In this regard I note the decision of Walmseley J in the 2011 NSW District Court decision of AA v Registrar of Births Deaths and Marriages and BB3. In that decision it was argued, in relation to similar legislation, that because of the irrebuttable presumption the Court was required to make the order sought and that the father in that case had no right to have his particulars on the register. The father argued that a decision could only be made in the best interests of the child and that the UN Convention on the Rights of the Child contained at Art 7 a right to know the identity of one’s parents. It was held:
“[36] Despite BB’s submissions I consider that I must accept Ms Graycar’s submissions that AA’s name should be placed on the Register as a parent of AB and that BB’s name and his other particulars which are on the Register should be removed from it. That is because, under the provisions of the Status of Children Act to which I earlier referred, the rebuttable presumptions in BB’s favour that he is a parent are displaced by the irrebuttable presumption that because AB was conceived through fertilisation procedure, he is presume not to be her parent, whereas AA is presumed to be one of her parents. The plain words of BDMA show that only two people may be shown on the Register as a child’s parents. No doubt a provision for registration of a third parent for a situation such as this one might be a neat answer to the problem this case presents. But there might be unexpected consequences, and it is not appropriate that I speculate about them: the issue was not explored before me. Nor could t have been, given the current requirement that only two people may be registered as parents. On this issue BB referred me to and relied on a Canadian decision, A.A. v B.B. (2007) 83 OR (3d) 561, which concerned an application for a declaration of parentage based on the parens patriae jurisdiction of a superior court. There the sperm donor father succeeded in obtaining a declaration that the child had three parents: The birth mother, her female partner and the donor. But the jurisdiction I am exercising is not the parens patriae jurisdiction. 

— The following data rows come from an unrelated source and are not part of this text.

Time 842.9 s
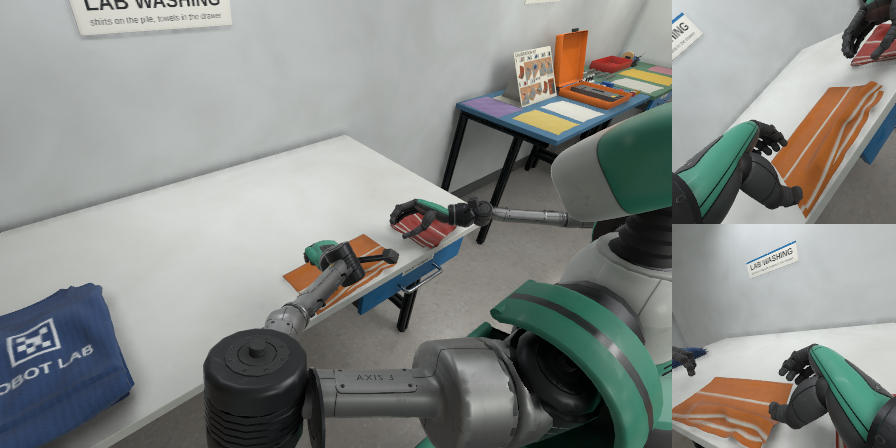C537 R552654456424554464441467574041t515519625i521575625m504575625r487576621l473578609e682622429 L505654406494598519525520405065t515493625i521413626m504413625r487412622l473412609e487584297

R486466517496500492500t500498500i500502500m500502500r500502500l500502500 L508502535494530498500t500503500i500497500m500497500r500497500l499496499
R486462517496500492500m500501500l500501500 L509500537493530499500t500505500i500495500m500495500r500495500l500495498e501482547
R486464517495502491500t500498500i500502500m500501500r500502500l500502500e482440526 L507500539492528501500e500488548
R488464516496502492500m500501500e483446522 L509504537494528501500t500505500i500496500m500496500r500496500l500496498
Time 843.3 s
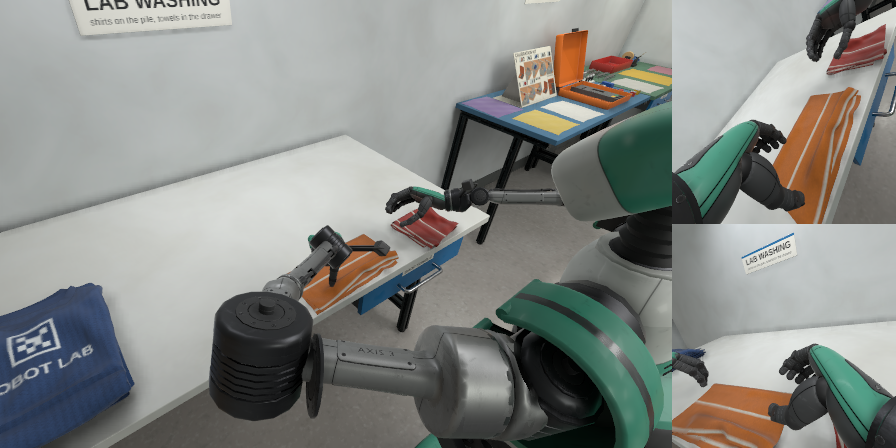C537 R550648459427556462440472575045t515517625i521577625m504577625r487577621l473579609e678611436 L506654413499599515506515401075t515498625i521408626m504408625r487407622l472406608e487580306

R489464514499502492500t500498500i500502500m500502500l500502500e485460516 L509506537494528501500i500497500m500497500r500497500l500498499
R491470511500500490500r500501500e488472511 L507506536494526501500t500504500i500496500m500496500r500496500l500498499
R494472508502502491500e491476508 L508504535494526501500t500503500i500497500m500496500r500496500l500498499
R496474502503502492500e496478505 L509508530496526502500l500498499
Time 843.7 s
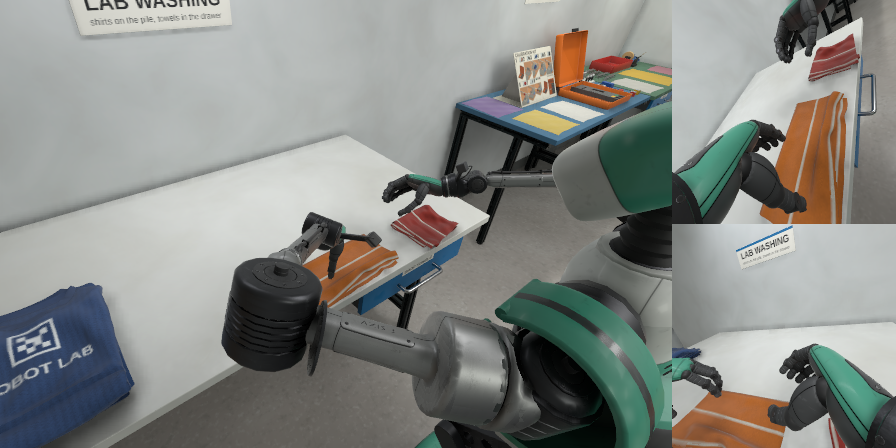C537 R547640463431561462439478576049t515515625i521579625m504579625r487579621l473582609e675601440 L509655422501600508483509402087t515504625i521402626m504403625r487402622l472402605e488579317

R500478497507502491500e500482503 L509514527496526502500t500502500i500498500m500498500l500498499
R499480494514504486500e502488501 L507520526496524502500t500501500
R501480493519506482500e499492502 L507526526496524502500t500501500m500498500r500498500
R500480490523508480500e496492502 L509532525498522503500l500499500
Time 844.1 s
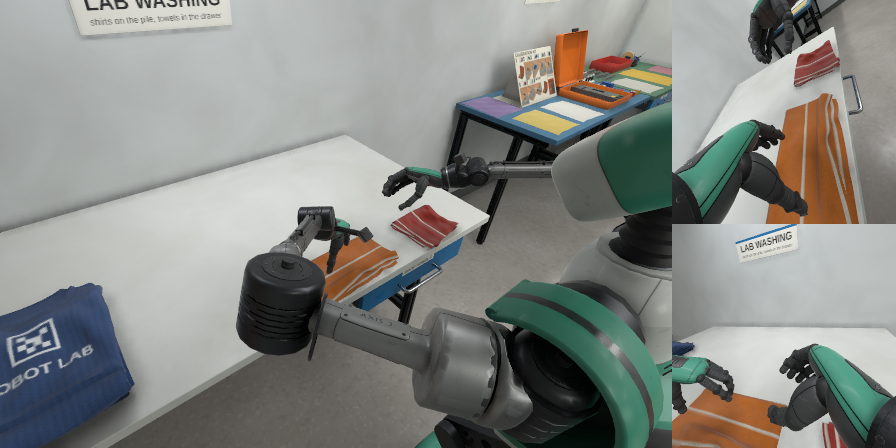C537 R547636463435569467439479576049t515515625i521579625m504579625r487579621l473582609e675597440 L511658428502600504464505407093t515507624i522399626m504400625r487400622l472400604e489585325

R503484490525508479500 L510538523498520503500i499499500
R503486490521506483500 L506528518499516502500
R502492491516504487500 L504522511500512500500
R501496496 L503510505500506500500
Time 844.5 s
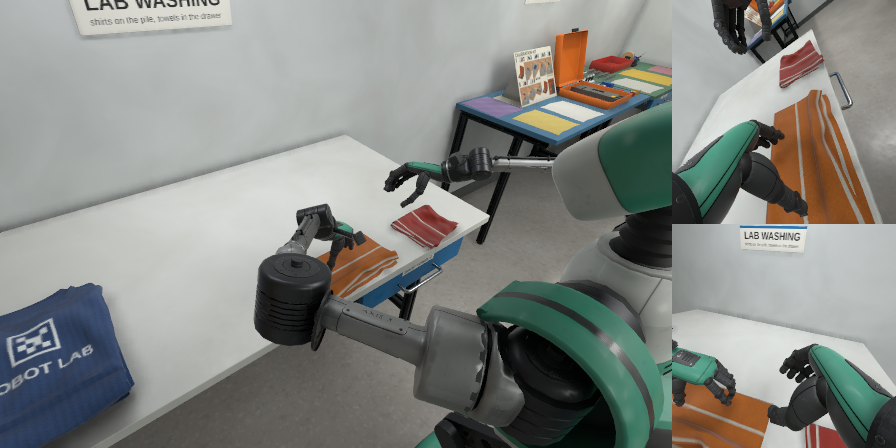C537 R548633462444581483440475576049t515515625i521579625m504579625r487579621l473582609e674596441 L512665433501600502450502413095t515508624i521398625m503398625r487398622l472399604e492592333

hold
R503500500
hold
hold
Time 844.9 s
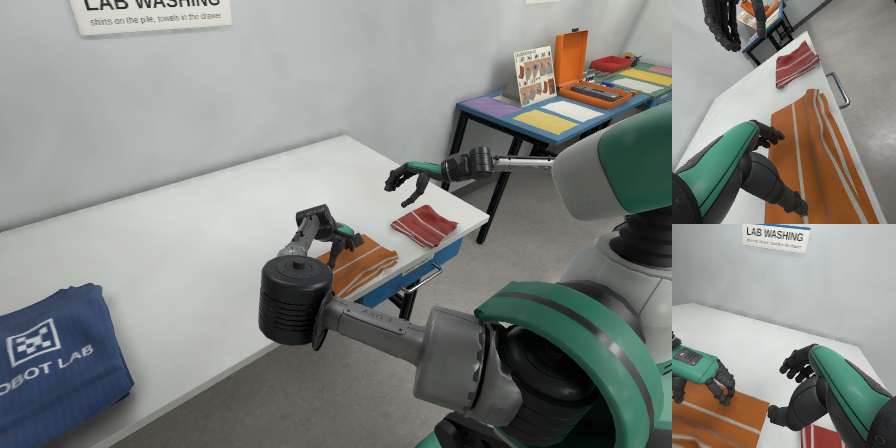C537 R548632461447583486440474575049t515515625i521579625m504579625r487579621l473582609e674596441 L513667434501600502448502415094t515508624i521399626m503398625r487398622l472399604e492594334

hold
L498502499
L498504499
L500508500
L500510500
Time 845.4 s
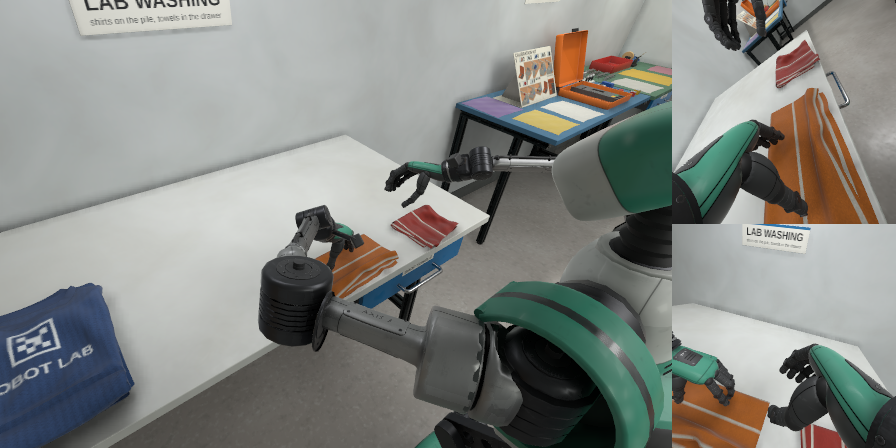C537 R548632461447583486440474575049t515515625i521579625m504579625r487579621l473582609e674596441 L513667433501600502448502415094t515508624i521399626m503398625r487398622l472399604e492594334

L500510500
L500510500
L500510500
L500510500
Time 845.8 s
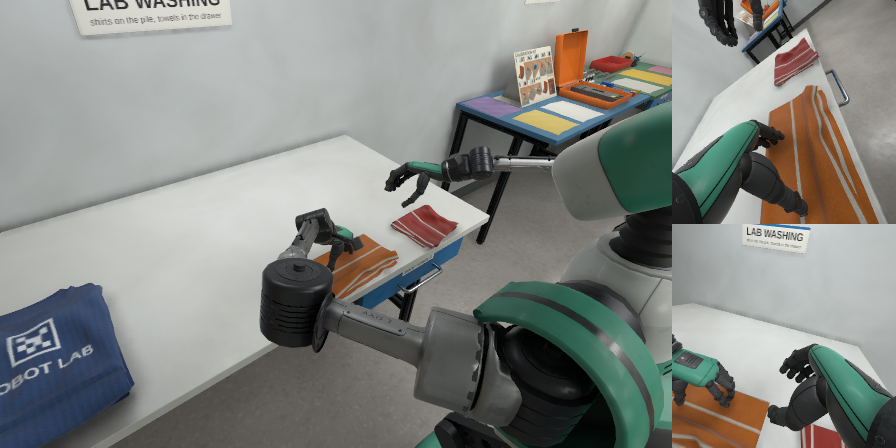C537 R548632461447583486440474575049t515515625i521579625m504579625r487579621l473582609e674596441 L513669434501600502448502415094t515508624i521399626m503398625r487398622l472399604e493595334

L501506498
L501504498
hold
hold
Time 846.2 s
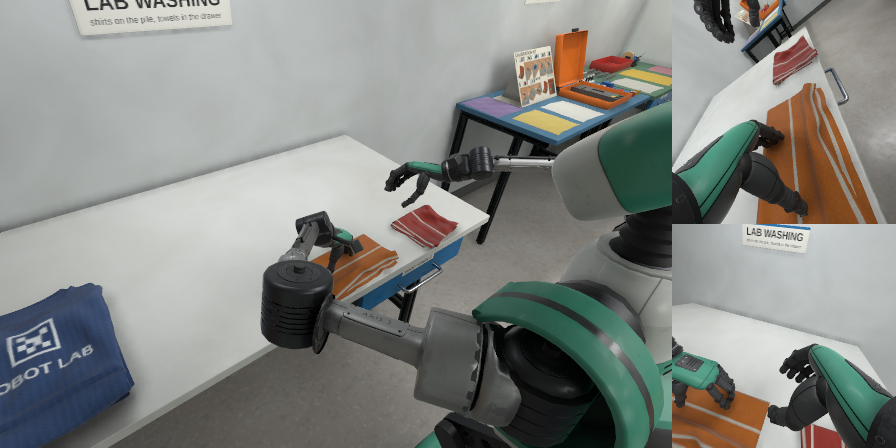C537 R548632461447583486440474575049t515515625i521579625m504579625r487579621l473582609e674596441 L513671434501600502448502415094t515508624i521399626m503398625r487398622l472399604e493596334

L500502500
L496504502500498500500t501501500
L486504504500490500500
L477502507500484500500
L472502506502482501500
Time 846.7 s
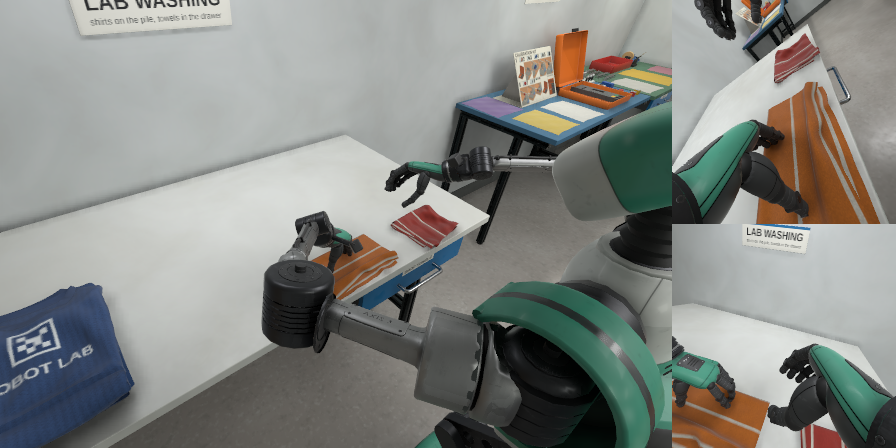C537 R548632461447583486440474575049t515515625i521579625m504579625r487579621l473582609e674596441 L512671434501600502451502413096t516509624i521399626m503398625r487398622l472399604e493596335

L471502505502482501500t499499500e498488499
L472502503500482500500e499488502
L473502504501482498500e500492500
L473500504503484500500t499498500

[37] Although it may seem to BB to be wrong that the BDMA makes no reference to a child’s interests on an application such as this, that no doubt is because the Family Law Act provides comprehensive provisions for children, whereas the BDMA is merely legislation to provide for the proper recording of population details for statistical and related purposes. There is a clear public interest in having a register of accurate information about births.” 
There can be no doubt that it is important to have correct records. In the 1926 decision of Re M (1924) 26 WALR 115, McMillan CJ referred to “a duty on the part of the Registrar to keep for the public benefit a complete and accurate register”. A Register of Births, Deaths and Marriages is, as has been discussed in the NSW decisions, a register of statistical and evidential information mainly for the purposes of succession law. It is not a register of genetic material.
I am satisfied that the appropriate order is for the Court to order the registrar to remove the father’s particulars from the register. The register will now accurately reflect the correct parents for the children and the true nature of the relationship between A and B.